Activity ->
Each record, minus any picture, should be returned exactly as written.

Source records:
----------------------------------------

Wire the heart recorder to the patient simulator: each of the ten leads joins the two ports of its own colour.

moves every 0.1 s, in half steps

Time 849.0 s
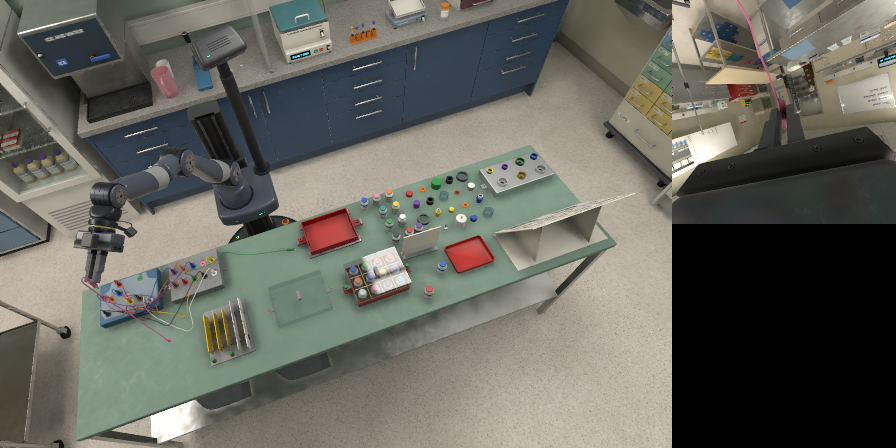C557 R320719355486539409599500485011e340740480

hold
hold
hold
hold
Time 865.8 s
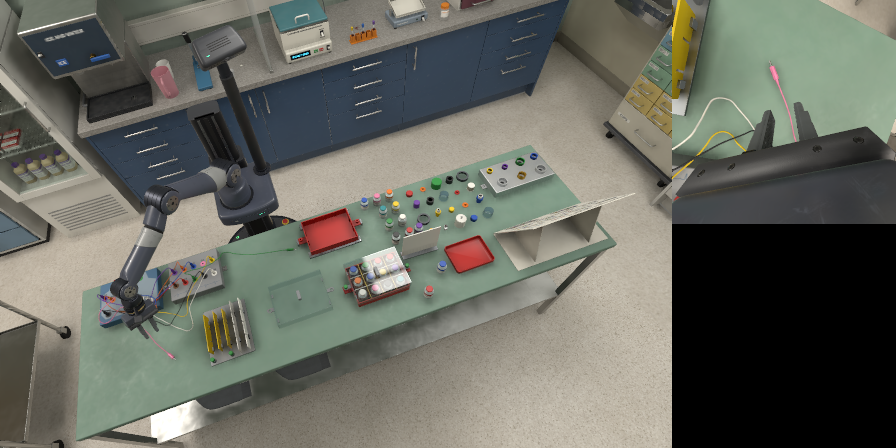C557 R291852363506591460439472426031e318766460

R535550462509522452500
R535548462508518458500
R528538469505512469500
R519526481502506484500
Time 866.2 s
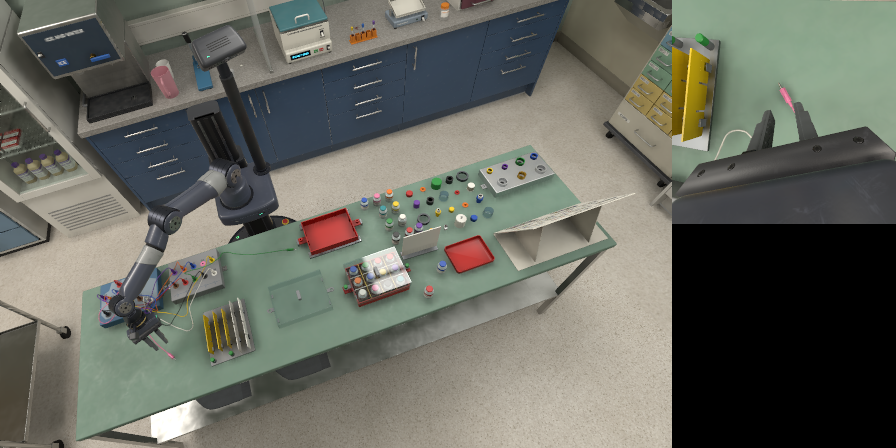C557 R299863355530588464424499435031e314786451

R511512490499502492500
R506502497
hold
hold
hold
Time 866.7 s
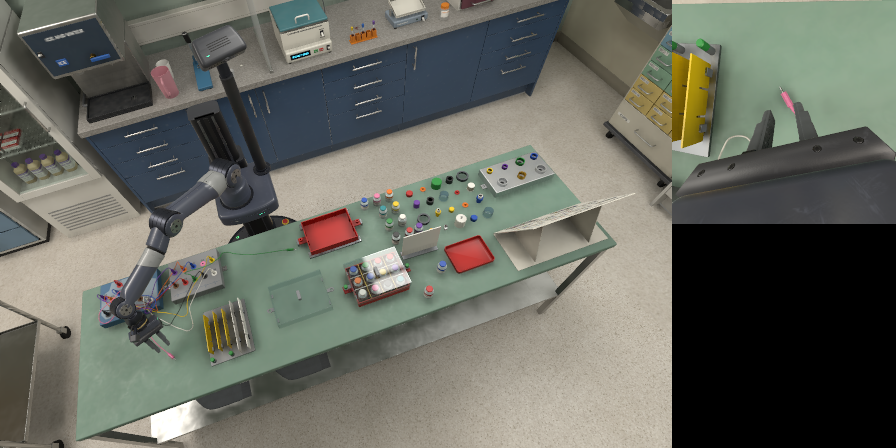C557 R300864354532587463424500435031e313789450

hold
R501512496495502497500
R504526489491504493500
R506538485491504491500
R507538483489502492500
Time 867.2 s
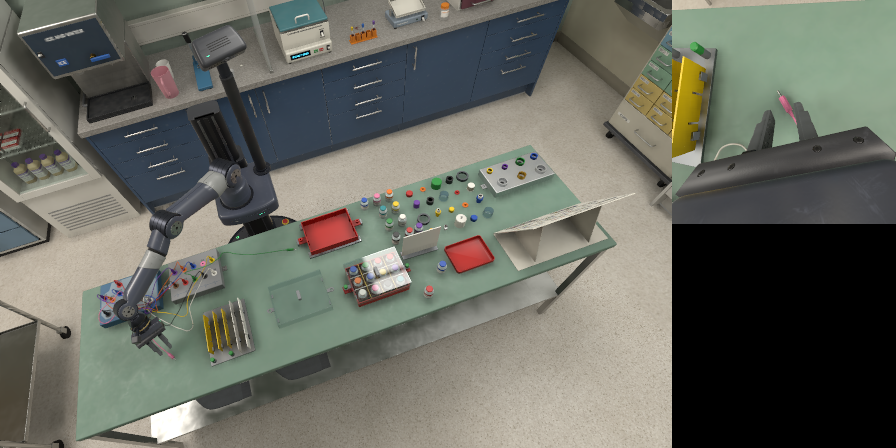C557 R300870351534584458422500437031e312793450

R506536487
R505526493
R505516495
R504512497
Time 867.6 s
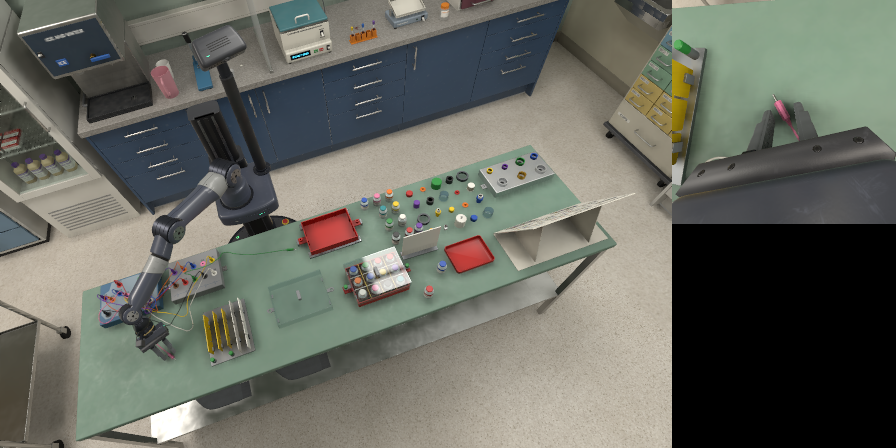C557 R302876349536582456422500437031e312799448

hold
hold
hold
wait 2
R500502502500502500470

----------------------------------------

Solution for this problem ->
Wire the heart recorder to the patient simulator: each of the ten leads joins the two ports of its own colour.

moves every 0.1 s, in half steps

Time 849.0 s
C557 R320719355486539409599500485011e340740480

hold
hold
hold
hold
Time 865.8 s
C557 R291852363506591460439472426031e318766460

R535550462509522452500
R535548462508518458500
R528538469505512469500
R519526481502506484500
Time 866.2 s
C557 R299863355530588464424499435031e314786451

R511512490499502492500
R506502497
hold
hold
hold
Time 866.7 s
C557 R300864354532587463424500435031e313789450

hold
R501512496495502497500
R504526489491504493500
R506538485491504491500
R507538483489502492500
Time 867.2 s
C557 R300870351534584458422500437031e312793450

R506536487
R505526493
R505516495
R504512497
Time 867.6 s
C557 R302876349536582456422500437031e312799448

hold
hold
hold
wait 2
R500502502500502500470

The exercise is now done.